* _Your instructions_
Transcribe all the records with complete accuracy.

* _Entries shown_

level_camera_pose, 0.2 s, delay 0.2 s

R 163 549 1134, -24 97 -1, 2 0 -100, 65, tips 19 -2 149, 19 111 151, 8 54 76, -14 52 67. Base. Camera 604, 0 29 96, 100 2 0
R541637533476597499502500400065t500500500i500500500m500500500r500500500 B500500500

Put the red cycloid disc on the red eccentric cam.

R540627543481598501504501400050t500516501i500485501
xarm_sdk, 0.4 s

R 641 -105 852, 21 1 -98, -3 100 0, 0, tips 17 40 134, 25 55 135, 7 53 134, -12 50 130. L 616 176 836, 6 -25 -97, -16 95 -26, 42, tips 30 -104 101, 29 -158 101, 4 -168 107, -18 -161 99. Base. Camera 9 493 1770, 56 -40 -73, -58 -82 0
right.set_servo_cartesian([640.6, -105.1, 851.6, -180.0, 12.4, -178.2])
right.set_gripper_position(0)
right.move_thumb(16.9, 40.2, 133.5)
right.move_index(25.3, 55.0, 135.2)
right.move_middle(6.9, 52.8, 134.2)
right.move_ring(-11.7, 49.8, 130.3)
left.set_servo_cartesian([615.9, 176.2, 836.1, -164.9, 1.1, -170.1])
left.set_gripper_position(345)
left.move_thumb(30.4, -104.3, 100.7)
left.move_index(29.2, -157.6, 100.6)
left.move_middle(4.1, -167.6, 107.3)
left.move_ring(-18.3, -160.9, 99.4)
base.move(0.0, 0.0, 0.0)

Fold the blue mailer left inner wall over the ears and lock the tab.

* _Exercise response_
level_camera_pose, 0.2 s, delay 0.2 s

R 163 549 1134, -24 97 -1, 2 0 -100, 65, tips 19 -2 149, 19 111 151, 8 54 76, -14 52 67. Base. Camera 604, 0 29 96, 100 2 0
R541637533476597499502500400065t500500500i500500500m500500500r500500500 B500500500

Put the red cycloid disc on the red eccentric cam.

R540627543481598501504501400050t500516501i500485501
xarm_sdk, 0.4 s

R 641 -105 852, 21 1 -98, -3 100 0, 0, tips 17 40 134, 25 55 135, 7 53 134, -12 50 130. L 616 176 836, 6 -25 -97, -16 95 -26, 42, tips 30 -104 101, 29 -158 101, 4 -168 107, -18 -161 99. Base. Camera 9 493 1770, 56 -40 -73, -58 -82 0
right.set_servo_cartesian([640.6, -105.1, 851.6, -180.0, 12.4, -178.2])
right.set_gripper_position(0)
right.move_thumb(16.9, 40.2, 133.5)
right.move_index(25.3, 55.0, 135.2)
right.move_middle(6.9, 52.8, 134.2)
right.move_ring(-11.7, 49.8, 130.3)
left.set_servo_cartesian([615.9, 176.2, 836.1, -164.9, 1.1, -170.1])
left.set_gripper_position(345)
left.move_thumb(30.4, -104.3, 100.7)
left.move_index(29.2, -157.6, 100.6)
left.move_middle(4.1, -167.6, 107.3)
left.move_ring(-18.3, -160.9, 99.4)
base.move(0.0, 0.0, 0.0)

Fold the blue mailer left inner wall over the ears and lock the tab.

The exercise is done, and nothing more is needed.